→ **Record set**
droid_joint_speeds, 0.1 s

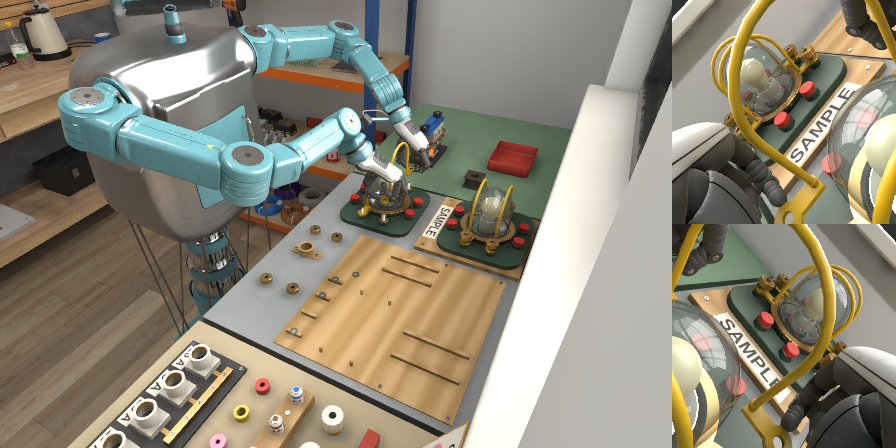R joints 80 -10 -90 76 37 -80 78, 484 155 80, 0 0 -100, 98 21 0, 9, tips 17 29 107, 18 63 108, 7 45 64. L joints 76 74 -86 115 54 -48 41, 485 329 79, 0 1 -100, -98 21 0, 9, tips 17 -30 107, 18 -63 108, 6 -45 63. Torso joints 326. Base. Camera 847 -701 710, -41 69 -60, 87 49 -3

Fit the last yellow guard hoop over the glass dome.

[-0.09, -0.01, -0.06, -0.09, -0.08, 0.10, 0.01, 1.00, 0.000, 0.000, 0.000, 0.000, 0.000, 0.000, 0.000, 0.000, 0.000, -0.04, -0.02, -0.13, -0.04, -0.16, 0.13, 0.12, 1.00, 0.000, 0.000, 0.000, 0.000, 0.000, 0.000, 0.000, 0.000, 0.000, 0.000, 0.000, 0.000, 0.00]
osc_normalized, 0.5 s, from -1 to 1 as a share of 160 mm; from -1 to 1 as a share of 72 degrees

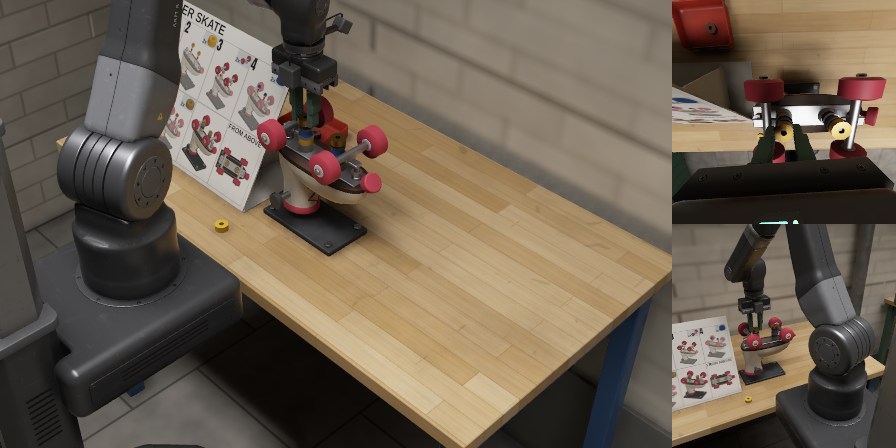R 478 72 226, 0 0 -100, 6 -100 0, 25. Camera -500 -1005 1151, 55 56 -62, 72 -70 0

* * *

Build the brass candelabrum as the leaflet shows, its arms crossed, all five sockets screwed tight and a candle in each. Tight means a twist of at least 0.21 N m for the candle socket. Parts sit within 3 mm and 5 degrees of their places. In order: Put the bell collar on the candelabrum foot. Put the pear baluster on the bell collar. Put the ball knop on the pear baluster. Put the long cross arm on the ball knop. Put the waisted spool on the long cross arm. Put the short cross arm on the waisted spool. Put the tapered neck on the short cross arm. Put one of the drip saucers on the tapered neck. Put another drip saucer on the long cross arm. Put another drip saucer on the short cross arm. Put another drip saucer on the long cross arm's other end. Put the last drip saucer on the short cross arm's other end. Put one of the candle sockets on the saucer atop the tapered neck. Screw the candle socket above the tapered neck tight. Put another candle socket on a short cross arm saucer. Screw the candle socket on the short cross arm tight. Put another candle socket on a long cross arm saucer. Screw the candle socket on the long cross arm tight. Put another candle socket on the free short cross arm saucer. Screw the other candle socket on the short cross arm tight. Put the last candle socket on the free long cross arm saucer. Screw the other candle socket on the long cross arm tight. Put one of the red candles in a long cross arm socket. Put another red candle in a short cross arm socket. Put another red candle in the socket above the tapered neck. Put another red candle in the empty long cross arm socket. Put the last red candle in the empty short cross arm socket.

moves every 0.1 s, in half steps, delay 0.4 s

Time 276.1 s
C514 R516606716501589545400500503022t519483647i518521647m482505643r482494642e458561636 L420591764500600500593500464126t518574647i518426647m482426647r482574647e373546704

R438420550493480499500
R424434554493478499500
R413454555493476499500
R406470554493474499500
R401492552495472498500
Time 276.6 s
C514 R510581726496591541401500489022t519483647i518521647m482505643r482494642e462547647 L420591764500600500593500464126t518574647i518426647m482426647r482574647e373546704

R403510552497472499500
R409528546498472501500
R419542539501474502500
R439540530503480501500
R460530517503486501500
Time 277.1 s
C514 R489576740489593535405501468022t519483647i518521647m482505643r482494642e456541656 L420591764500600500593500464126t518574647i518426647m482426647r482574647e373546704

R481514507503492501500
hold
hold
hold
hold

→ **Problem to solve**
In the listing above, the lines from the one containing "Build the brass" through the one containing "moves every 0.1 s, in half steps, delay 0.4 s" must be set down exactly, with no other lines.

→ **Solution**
Build the brass candelabrum as the leaflet shows, its arms crossed, all five sockets screwed tight and a candle in each. Tight means a twist of at least 0.21 N m for the candle socket. Parts sit within 3 mm and 5 degrees of their places. In order: Put the bell collar on the candelabrum foot. Put the pear baluster on the bell collar. Put the ball knop on the pear baluster. Put the long cross arm on the ball knop. Put the waisted spool on the long cross arm. Put the short cross arm on the waisted spool. Put the tapered neck on the short cross arm. Put one of the drip saucers on the tapered neck. Put another drip saucer on the long cross arm. Put another drip saucer on the short cross arm. Put another drip saucer on the long cross arm's other end. Put the last drip saucer on the short cross arm's other end. Put one of the candle sockets on the saucer atop the tapered neck. Screw the candle socket above the tapered neck tight. Put another candle socket on a short cross arm saucer. Screw the candle socket on the short cross arm tight. Put another candle socket on a long cross arm saucer. Screw the candle socket on the long cross arm tight. Put another candle socket on the free short cross arm saucer. Screw the other candle socket on the short cross arm tight. Put the last candle socket on the free long cross arm saucer. Screw the other candle socket on the long cross arm tight. Put one of the red candles in a long cross arm socket. Put another red candle in a short cross arm socket. Put another red candle in the socket above the tapered neck. Put another red candle in the empty long cross arm socket. Put the last red candle in the empty short cross arm socket.

moves every 0.1 s, in half steps, delay 0.4 s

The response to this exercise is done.